F. Kim’s Appeal (COA-22-CV-0392)
[55] Kim filed a separate but related appeal against Perkins and Boll only. Although he settled the action brought by Perkins and Boll pursuant to a Pierringer agreement several months before trial, Kim claims that a portion of the interpleaded funds belong to him and that he did not waive any entitlement to those funds as part of his earlier settlement agreement. In other words, Kim’s share of the interpleaded MOU Funds was unfairly awarded to Perkins and Boll to help Wu and Wong satisfy their judgment.
[56] The uncontested expert report of the respondents showed that Kim was entitled to $240,599 over the relevant period (2006 to 2013).
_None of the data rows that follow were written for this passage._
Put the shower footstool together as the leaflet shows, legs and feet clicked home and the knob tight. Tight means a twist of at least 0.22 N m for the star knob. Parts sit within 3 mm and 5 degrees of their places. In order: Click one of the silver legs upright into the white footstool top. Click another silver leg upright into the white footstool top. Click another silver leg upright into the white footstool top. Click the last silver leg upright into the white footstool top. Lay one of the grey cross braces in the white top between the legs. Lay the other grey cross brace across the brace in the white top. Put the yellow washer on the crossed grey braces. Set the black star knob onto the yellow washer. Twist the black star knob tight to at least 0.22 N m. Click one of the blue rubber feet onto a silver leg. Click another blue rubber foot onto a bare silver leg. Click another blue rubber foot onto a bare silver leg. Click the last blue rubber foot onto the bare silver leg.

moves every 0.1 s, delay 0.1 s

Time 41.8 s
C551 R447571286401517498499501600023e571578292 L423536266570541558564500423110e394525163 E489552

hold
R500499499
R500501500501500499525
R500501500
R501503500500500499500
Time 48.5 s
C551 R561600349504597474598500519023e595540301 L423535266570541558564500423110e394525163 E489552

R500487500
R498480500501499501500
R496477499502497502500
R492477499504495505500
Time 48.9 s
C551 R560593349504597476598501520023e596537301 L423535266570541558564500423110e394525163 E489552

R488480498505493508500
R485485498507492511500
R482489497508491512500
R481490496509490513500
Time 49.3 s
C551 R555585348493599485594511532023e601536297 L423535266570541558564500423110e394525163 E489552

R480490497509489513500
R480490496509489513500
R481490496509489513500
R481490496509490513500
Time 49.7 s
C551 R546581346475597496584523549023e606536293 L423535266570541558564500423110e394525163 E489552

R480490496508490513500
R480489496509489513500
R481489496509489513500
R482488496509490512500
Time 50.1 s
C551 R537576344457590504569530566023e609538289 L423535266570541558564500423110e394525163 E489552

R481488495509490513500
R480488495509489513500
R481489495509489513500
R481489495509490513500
However, the Agreed Statement of Facts, which was accepted, provides that Kim was only paid $144,181.33 under the MOU. Kim therefore claims that the trial judge’s finding that he received his fair share considering the accrued interest over time constitutes a palpable and overriding error.
[57] The respondents take no position on Kim’s appeal as they submit that the appellants in the main appeal (PDC, Wu and Wong), who are responsible to pay the judgment in the main action, have sufficient assets to pay the judgment regardless of whether any of the funds paid into court are used to satisfy Kim’s appeal.
[58] I would therefore allow the Kim appeal.
G. Conclusion
[59] For the above reasons, the appeal in docket number C70874 was dismissed. On agreement of the parties, I would award costs in the amount of $25,000 to the respondents. I would grant the appeal in COA-22-CV-0392 and issue an order entitling Kim to 15.27% of the interpleaded MOU Funds, plus interest, with no costs on that appeal.
Released: June 6, 2023 “K.M.v.R” “Thorburn J.A.” “I agree. K. van Rensburg J.A.” “I agree. David M. Paciocco J.A.”
Footnotes
[1] Costs were awarded to the respondents on a substantial indemnity basis, with reasons reported at 2022 ONSC 3818.